Por muito tempo interpretamos esses benefícios apenas como uma consequência do descanso ou da beleza das paisagens. Hoje podemos enxergar algo mais profundo. Durante praticamente toda a história da nossa espécie, vivemos em íntimo contato com o mundo natural. Nossos sentidos, nosso corpo e nossa mente evoluíram em ambientes repletos de árvores, rios, montanhas e ciclos naturais. A separação radical entre o ser humano e a natureza é extremamente recente na escala da evolução.

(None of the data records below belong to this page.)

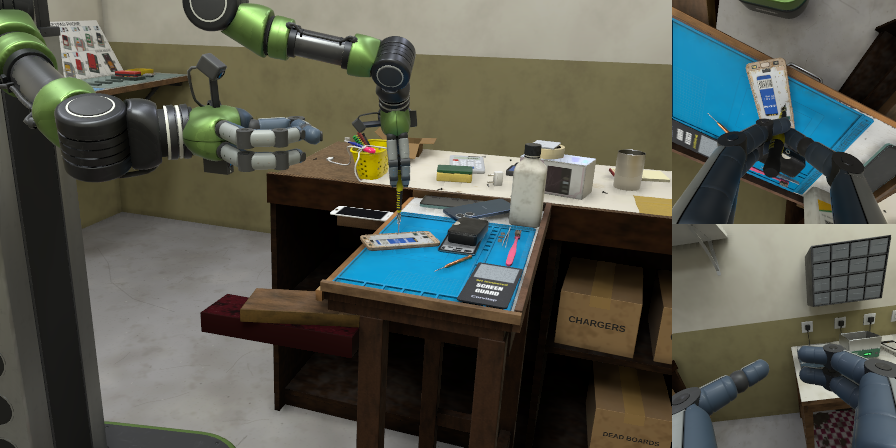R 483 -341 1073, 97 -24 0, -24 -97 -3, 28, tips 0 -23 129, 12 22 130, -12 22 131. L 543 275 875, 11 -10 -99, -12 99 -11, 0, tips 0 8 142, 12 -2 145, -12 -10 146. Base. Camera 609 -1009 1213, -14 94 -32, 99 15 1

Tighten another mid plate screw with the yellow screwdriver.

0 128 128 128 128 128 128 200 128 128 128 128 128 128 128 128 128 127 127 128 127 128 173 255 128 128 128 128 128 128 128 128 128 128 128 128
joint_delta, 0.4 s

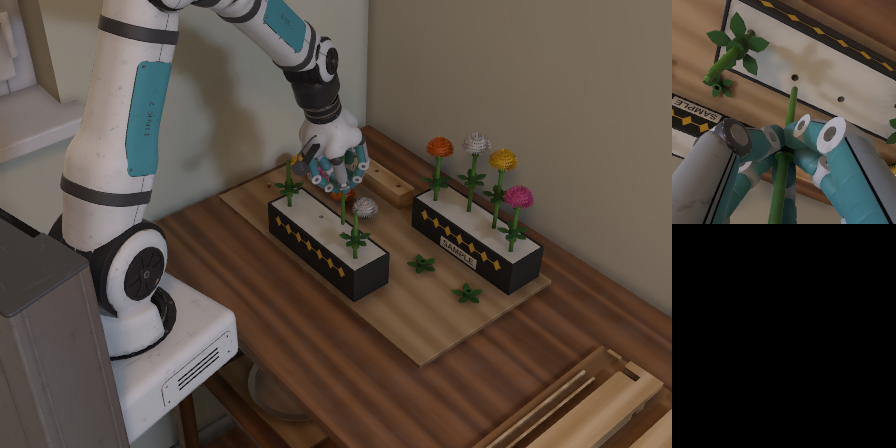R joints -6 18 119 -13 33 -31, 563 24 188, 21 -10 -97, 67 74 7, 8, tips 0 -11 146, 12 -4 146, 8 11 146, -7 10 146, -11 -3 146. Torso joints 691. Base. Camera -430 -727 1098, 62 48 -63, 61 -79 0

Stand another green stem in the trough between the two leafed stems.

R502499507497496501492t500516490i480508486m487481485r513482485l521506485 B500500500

Talvez por isso a natureza exerça sobre nós uma atração tão poderosa. Não se trata apenas de apreciar algo externo. Existe uma espécie de reconhecimento. Quando nos aproximamos de uma floresta, de um jardim ou de uma montanha, estamos nos aproximando das condições que moldaram nossa própria existência. De certa forma, estamos voltando para casa.

As plantas nos ensinam uma lição que o mundo contemporâneo parece ter esquecido. A vida não prospera através do isolamento. Nenhum ser vive sozinho. Tudo está conectado por uma rede de relações visíveis e invisíveis. O ar que respiramos, a água que bebemos, os alimentos que nos sustentam e até mesmo o equilíbrio do clima dependem da silenciosa atividade do mundo vegetal.

Talvez o maior ensinamento das plantas seja a humildade. Elas nos lembram que não somos os proprietários da Terra, mas participantes de uma comunidade muito mais ampla e antiga do que a nossa espécie. E que, ao cuidarmos da natureza, não estamos protegendo algo externo a nós. Estamos, na verdade, cuidando das condições que tornam possível a própria vida.

Ao observar uma árvore, não estamos diante de um objeto imóvel. Estamos diante de uma das mais bem-sucedidas formas de vida que este planeta já produziu. Uma forma de vida que há centenas de milhões de anos vem aperfeiçoando a arte da cooperação, da adaptação e da convivência. Talvez seja chegada a hora de começarmos a aprender com ela.